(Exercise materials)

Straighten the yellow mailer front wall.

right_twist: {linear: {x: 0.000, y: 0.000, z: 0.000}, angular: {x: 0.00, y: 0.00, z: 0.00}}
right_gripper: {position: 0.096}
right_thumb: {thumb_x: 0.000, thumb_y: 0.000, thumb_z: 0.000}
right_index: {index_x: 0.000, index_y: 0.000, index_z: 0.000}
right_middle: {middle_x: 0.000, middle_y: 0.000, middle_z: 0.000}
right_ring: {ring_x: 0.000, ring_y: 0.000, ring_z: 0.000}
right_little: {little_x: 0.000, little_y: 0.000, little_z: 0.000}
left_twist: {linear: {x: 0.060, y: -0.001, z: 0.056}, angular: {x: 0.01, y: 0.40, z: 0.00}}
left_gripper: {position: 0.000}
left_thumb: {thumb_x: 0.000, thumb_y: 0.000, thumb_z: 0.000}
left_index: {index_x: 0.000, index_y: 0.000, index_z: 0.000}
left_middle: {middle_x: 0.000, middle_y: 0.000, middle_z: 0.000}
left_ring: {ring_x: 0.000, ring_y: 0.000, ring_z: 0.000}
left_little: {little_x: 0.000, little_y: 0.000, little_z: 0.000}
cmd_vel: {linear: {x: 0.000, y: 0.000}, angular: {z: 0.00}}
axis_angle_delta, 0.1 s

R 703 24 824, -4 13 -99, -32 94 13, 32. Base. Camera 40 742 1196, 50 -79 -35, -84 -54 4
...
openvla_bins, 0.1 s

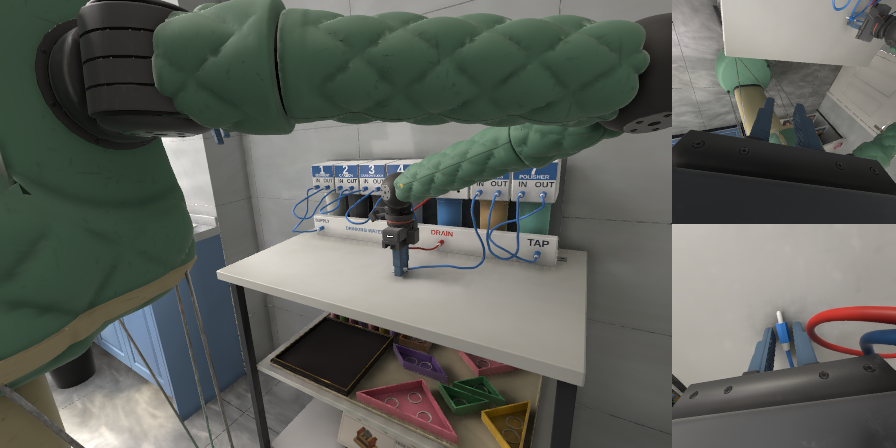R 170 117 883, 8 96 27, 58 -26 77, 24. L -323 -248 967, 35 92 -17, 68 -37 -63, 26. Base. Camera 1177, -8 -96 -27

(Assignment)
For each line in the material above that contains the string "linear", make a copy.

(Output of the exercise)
right_twist: {linear: {x: 0.000, y: 0.000, z: 0.000}, angular: {x: 0.00, y: 0.00, z: 0.00}}
left_twist: {linear: {x: 0.060, y: -0.001, z: 0.056}, angular: {x: 0.01, y: 0.40, z: 0.00}}
cmd_vel: {linear: {x: 0.000, y: 0.000}, angular: {z: 0.00}}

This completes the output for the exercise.